Question

I'll demonstrate in python because it is easy to read....

    def loop(N,x,y):
        if N < n:                         #condition is defined elsewhere
            side = 1.0 / (2.0**(n+1))
            addTriangle(picture,x,y,side)
            loop(N+1, x - .25*side, y - math.sqrt(.75)/2*side)
            loop(N+1, x + .75*side, y - math.sqrt(.75)/2*side)
            loop(N+1, x + .25*side, y + (side/4.0)*math.sqrt(3))
    loop(0, .25, math.sqrt(.75)/2)

I need to rewrite this function to avoid using recursion. However, it has this sort of branching property that makes it a little tricky. How can I structure my function to not use recursion? If you can provide me the basic structure of while/for loops I'm sure I can figure out the rest.

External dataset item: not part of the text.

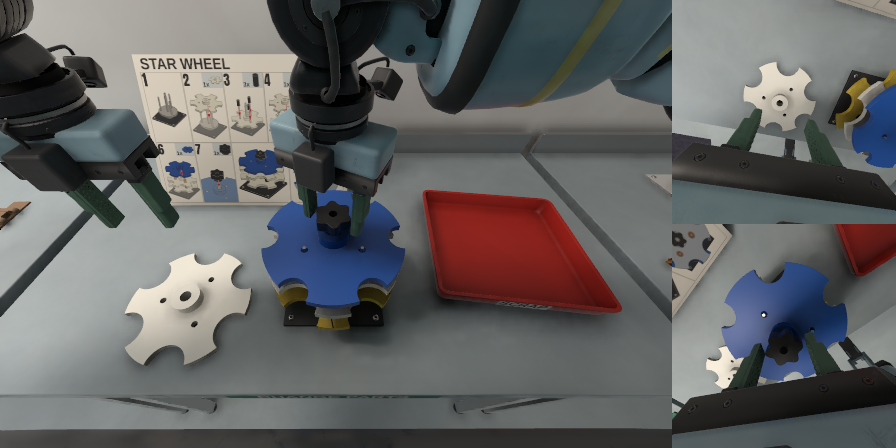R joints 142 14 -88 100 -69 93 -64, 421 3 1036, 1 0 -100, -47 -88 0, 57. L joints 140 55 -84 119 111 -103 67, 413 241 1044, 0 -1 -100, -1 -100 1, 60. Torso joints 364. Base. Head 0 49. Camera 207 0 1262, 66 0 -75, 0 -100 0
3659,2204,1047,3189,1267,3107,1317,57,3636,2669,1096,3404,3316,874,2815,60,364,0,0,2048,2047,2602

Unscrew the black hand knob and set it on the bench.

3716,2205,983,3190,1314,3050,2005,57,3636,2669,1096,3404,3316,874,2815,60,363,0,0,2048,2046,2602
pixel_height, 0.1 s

Thanks.

No correct solution

OTHER TIPS

Create an arguments stack which will keep track of the calls you want to make, but haven't made yet. Everywhere you ordinarily call loop, instead push onto the stack. Once arguments is empty, you can return.

def loop(N, x, y):
    arguments = [(N, x, y)]
    while arguments:
        N, x, y = arguments.pop()
        if N < n:
            side = 1.0 / (2.0**(n+1))
            addTriangle(picture,x,y,side)
            arguments.append((N+1, x + .25*side, y + (side/4.0)*math.sqrt(3)))
            arguments.append((N+1, x + .75*side, y - math.sqrt(.75)/2*side))
            arguments.append((N+1, x - .25*side, y - math.sqrt(.75)/2*side))

I reversed the order of the last three statements, to preserve the order they were evaluated in in the original recursive method. This is necessary because the last thing appended will be the first thing popped.